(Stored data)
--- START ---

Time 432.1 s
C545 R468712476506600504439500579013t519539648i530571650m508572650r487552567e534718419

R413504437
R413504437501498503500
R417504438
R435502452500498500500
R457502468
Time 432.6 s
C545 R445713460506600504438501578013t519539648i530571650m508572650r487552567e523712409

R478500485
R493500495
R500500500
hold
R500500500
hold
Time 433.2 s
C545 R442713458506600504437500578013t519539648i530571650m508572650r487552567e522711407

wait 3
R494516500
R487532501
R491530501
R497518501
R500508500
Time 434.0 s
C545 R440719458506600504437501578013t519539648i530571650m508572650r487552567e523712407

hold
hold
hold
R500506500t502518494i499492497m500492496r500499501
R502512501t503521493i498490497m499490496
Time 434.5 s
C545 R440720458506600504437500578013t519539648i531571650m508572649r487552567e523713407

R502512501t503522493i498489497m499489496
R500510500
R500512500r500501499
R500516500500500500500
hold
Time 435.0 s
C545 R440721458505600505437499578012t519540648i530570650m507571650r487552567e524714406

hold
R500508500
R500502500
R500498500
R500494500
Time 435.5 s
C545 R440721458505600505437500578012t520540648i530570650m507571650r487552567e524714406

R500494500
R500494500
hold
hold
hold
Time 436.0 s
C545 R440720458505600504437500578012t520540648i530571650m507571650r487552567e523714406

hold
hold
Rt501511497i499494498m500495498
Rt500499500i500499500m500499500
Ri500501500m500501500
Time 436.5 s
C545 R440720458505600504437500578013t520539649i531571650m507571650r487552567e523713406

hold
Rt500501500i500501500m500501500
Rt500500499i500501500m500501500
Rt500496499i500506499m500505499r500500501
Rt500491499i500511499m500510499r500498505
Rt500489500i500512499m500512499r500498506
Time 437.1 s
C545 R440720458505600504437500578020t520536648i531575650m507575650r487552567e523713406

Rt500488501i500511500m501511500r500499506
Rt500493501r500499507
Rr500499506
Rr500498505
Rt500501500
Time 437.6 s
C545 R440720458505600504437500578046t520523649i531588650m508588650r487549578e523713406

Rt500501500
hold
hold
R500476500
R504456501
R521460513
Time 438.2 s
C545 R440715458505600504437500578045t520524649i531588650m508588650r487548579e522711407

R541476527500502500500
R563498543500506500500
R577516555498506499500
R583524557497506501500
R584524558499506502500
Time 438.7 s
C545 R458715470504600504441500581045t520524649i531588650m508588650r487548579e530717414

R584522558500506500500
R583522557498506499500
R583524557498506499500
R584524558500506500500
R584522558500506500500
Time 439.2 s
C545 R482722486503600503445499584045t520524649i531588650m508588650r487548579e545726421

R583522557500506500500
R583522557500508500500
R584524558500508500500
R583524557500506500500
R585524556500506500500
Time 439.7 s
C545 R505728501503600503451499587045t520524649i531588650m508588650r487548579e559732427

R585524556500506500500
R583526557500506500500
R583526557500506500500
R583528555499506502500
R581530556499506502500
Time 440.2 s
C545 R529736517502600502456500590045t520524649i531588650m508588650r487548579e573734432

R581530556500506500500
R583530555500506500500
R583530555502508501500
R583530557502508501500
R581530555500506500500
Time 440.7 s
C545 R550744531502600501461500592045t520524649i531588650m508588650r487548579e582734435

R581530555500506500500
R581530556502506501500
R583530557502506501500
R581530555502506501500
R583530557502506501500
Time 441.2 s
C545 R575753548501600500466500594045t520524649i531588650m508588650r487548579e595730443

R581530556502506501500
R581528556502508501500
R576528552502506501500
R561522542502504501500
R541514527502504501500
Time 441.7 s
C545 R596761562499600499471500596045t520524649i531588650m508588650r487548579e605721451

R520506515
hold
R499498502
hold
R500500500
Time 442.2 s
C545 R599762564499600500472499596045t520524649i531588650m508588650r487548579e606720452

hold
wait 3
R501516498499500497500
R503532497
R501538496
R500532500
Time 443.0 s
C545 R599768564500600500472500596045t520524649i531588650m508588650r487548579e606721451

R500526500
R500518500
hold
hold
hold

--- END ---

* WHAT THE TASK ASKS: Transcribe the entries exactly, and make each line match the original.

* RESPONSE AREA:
Time 432.1 s
C545 R468712476506600504439500579013t519539648i530571650m508572650r487552567e534718419

R413504437
R413504437501498503500
R417504438
R435502452500498500500
R457502468
Time 432.6 s
C545 R445713460506600504438501578013t519539648i530571650m508572650r487552567e523712409

R478500485
R493500495
R500500500
hold
R500500500
hold
Time 433.2 s
C545 R442713458506600504437500578013t519539648i530571650m508572650r487552567e522711407

wait 3
R494516500
R487532501
R491530501
R497518501
R500508500
Time 434.0 s
C545 R440719458506600504437501578013t519539648i530571650m508572650r487552567e523712407

hold
hold
hold
R500506500t502518494i499492497m500492496r500499501
R502512501t503521493i498490497m499490496
Time 434.5 s
C545 R440720458506600504437500578013t519539648i531571650m508572649r487552567e523713407

R502512501t503522493i498489497m499489496
R500510500
R500512500r500501499
R500516500500500500500
hold
Time 435.0 s
C545 R440721458505600505437499578012t519540648i530570650m507571650r487552567e524714406

hold
R500508500
R500502500
R500498500
R500494500
Time 435.5 s
C545 R440721458505600505437500578012t520540648i530570650m507571650r487552567e524714406

R500494500
R500494500
hold
hold
hold
Time 436.0 s
C545 R440720458505600504437500578012t520540648i530571650m507571650r487552567e523714406

hold
hold
Rt501511497i499494498m500495498
Rt500499500i500499500m500499500
Ri500501500m500501500
Time 436.5 s
C545 R440720458505600504437500578013t520539649i531571650m507571650r487552567e523713406

hold
Rt500501500i500501500m500501500
Rt500500499i500501500m500501500
Rt500496499i500506499m500505499r500500501
Rt500491499i500511499m500510499r500498505
Rt500489500i500512499m500512499r500498506
Time 437.1 s
C545 R440720458505600504437500578020t520536648i531575650m507575650r487552567e523713406

Rt500488501i500511500m501511500r500499506
Rt500493501r500499507
Rr500499506
Rr500498505
Rt500501500
Time 437.6 s
C545 R440720458505600504437500578046t520523649i531588650m508588650r487549578e523713406

Rt500501500
hold
hold
R500476500
R504456501
R521460513
Time 438.2 s
C545 R440715458505600504437500578045t520524649i531588650m508588650r487548579e522711407

R541476527500502500500
R563498543500506500500
R577516555498506499500
R583524557497506501500
R584524558499506502500
Time 438.7 s
C545 R458715470504600504441500581045t520524649i531588650m508588650r487548579e530717414

R584522558500506500500
R583522557498506499500
R583524557498506499500
R584524558500506500500
R584522558500506500500
Time 439.2 s
C545 R482722486503600503445499584045t520524649i531588650m508588650r487548579e545726421

R583522557500506500500
R583522557500508500500
R584524558500508500500
R583524557500506500500
R585524556500506500500
Time 439.7 s
C545 R505728501503600503451499587045t520524649i531588650m508588650r487548579e559732427

R585524556500506500500
R583526557500506500500
R583526557500506500500
R583528555499506502500
R581530556499506502500
Time 440.2 s
C545 R529736517502600502456500590045t520524649i531588650m508588650r487548579e573734432

R581530556500506500500
R583530555500506500500
R583530555502508501500
R583530557502508501500
R581530555500506500500
Time 440.7 s
C545 R550744531502600501461500592045t520524649i531588650m508588650r487548579e582734435

R581530555500506500500
R581530556502506501500
R583530557502506501500
R581530555502506501500
R583530557502506501500
Time 441.2 s
C545 R575753548501600500466500594045t520524649i531588650m508588650r487548579e595730443

R581530556502506501500
R581528556502508501500
R576528552502506501500
R561522542502504501500
R541514527502504501500
Time 441.7 s
C545 R596761562499600499471500596045t520524649i531588650m508588650r487548579e605721451

R520506515
hold
R499498502
hold
R500500500
Time 442.2 s
C545 R599762564499600500472499596045t520524649i531588650m508588650r487548579e606720452

hold
wait 3
R501516498499500497500
R503532497
R501538496
R500532500
Time 443.0 s
C545 R599768564500600500472500596045t520524649i531588650m508588650r487548579e606721451

R500526500
R500518500
hold
hold
hold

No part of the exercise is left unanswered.